While Conchita (my treasure) draws my bath, I down a restorative mug of camomile and a Bath Oliver dunked in lashings of Royal Jelly. I now feel up to dealing with the inevitable avalanche of fan mail. It’s all terribly time-consuming, but it’s a cross one has to bear if one chooses to be a teacher.

Marking is another chore, but Conchita (bless her) always has it completed before the limo arrives to take me to school. It’s hard sometimes to remember that in the old days teachers had to make do with what we called “the staffroom”.

No individual dressing room with one’s name on the door! No mirror surrounded by bulbs on which to stick one’s good luck cards! No double to do one’s parents’ evenings! No stunt man to cover break duty!
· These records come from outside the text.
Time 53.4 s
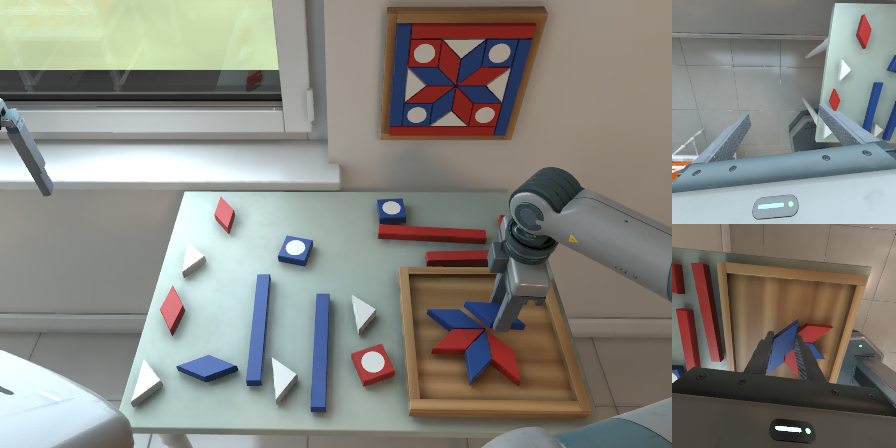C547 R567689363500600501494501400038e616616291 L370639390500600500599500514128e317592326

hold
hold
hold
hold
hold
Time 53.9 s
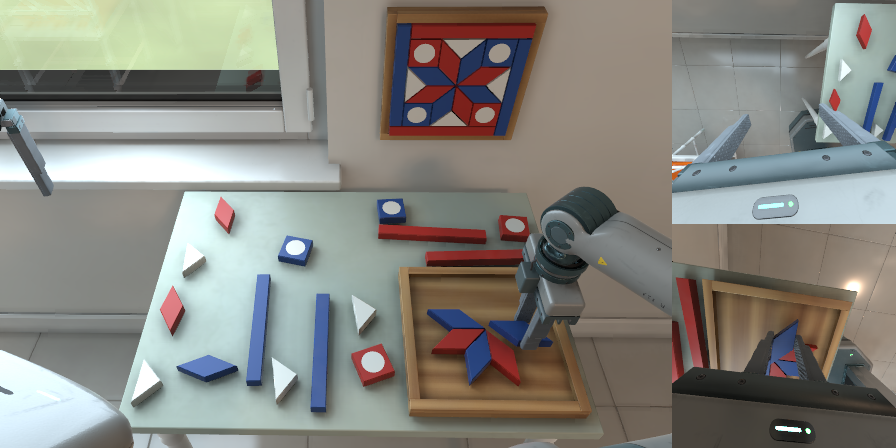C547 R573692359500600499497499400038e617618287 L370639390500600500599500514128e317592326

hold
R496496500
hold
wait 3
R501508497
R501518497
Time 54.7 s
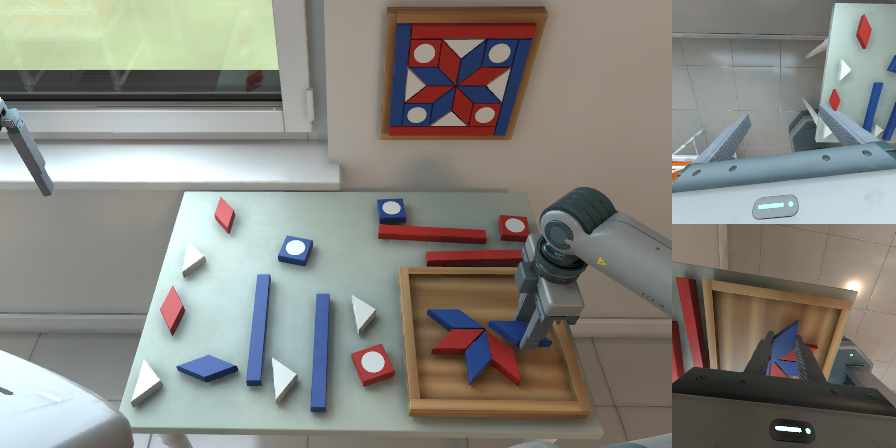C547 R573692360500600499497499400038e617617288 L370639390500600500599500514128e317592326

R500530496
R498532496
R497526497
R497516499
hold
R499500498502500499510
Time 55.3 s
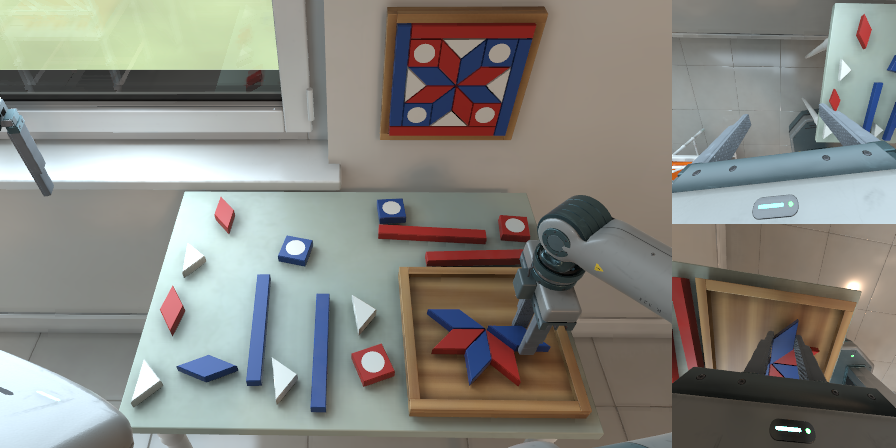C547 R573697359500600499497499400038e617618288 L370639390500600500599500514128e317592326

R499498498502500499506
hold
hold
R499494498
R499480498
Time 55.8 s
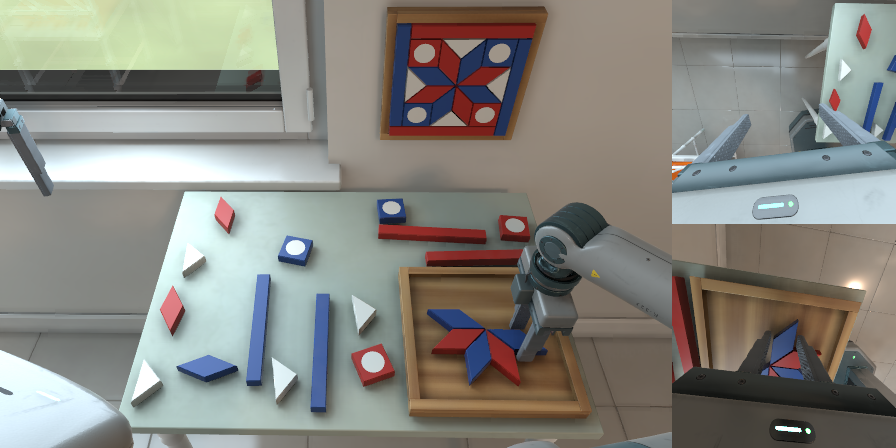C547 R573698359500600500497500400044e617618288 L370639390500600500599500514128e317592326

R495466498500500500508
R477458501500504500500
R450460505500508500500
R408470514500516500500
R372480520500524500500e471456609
No Green Room where one and one’s colleagues can exchange kissy-kissies and huggy-huggy-hug-hugs.

This sorry state of affairs might have continued had not Lord Puttnam drawn attention to how similar the professions of acting and teaching are. He only wanted to highlight the implications this had for teacher training; but those of us already in the profession saw it differently. No sooner had he spoken than, in classrooms throughout the land, a glittering galaxy of stars was born.
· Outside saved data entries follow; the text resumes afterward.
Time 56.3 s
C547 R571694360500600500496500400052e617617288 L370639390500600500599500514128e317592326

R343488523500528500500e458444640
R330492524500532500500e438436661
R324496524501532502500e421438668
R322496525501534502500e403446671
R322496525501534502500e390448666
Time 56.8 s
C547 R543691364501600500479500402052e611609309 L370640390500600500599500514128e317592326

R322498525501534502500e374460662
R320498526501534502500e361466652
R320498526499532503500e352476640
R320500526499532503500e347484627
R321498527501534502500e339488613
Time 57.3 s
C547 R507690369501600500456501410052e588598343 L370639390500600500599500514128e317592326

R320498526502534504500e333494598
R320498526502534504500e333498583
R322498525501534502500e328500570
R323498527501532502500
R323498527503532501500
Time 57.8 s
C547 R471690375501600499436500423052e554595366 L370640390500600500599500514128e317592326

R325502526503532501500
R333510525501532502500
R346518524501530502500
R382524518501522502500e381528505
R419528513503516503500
We quickly discovered that there was much we could learn from our thespian cousins. For example, in the old days we used to make up our own lessons. It’s true that improvisation is fun and challenging, but nowadays, like self-respecting actors, we insist that someone else provides us with our words.

The time will come when the whole of the curriculum will be scripted by government ministers and made available on the World Wide Web. Until then, we have had to make do with whatever texts we can find in our store cupboards.
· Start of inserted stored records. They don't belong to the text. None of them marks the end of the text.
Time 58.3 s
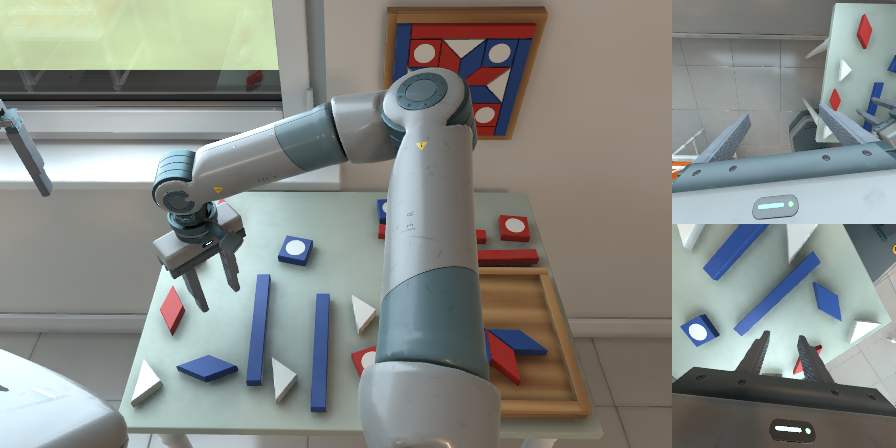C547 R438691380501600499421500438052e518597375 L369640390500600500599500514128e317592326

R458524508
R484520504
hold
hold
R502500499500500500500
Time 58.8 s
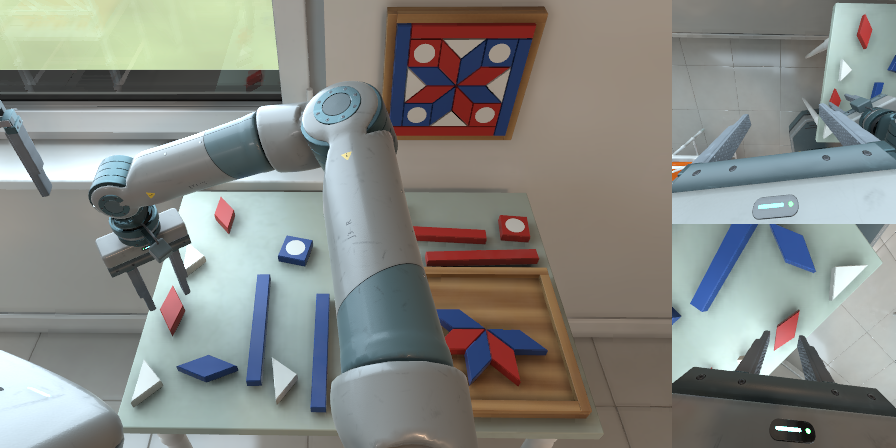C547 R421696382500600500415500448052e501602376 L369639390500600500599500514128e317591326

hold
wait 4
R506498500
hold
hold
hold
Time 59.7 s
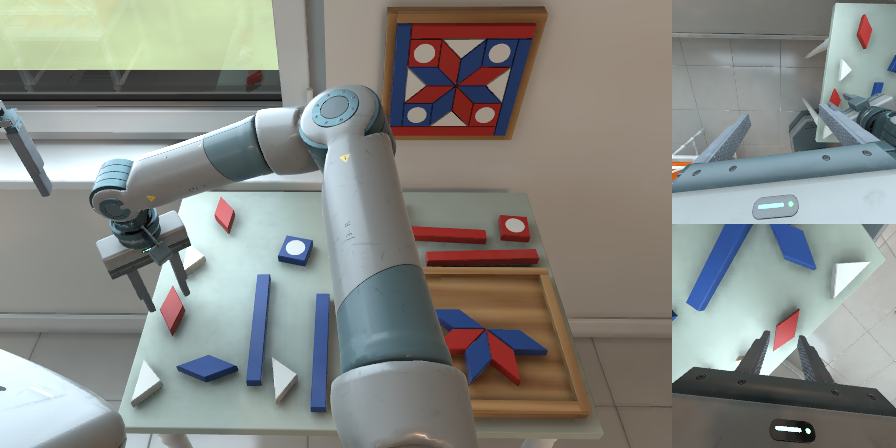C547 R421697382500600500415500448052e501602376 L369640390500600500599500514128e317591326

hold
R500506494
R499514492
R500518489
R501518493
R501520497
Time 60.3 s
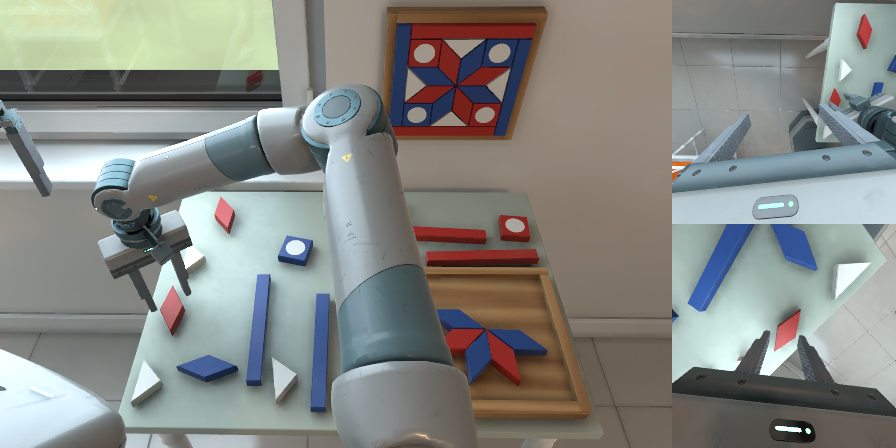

I had the good luck to find that celebrated classic, Schonell’s Essential Spelling List. I have committed it to memory and now perform it to all my classes - regardless of age, ability or how often they have seen me perform it before.

Schonell has obviously been much influenced by Samuel Beckett. He has a courageous disregard for both sense and syntax. His words, however, are wonderful. My rendition of “nouns ending in ‘o’ that do not take ‘es’ in the plural” has been described as “an awesome tour de force, not to be missed” - and the reminder of the OFSTED report was equally favourable.

Actors are in the enviable position of having an audience which - other than at the pantomime - remains contentedly passive throughout a performance. Teachers, on the other hand, have to contend with constant audience participation.

Indeed, pupils feel that they are an integral part of the act and the teacher must somehow give them a role to play. To avoid gratuitous ad-libbing, I have given my classes one line that I allow them to utter - but only at the very end of the lesson after the standing ovation.

So before removing my greasepaint and retiring with colleagues to a trattoria to unwind and talk too loudly, I hear pupils speak their line. It is, of course, “Darling, you were marvellous”. It’s the sort of remark that makes all the hard work seem worthwhile.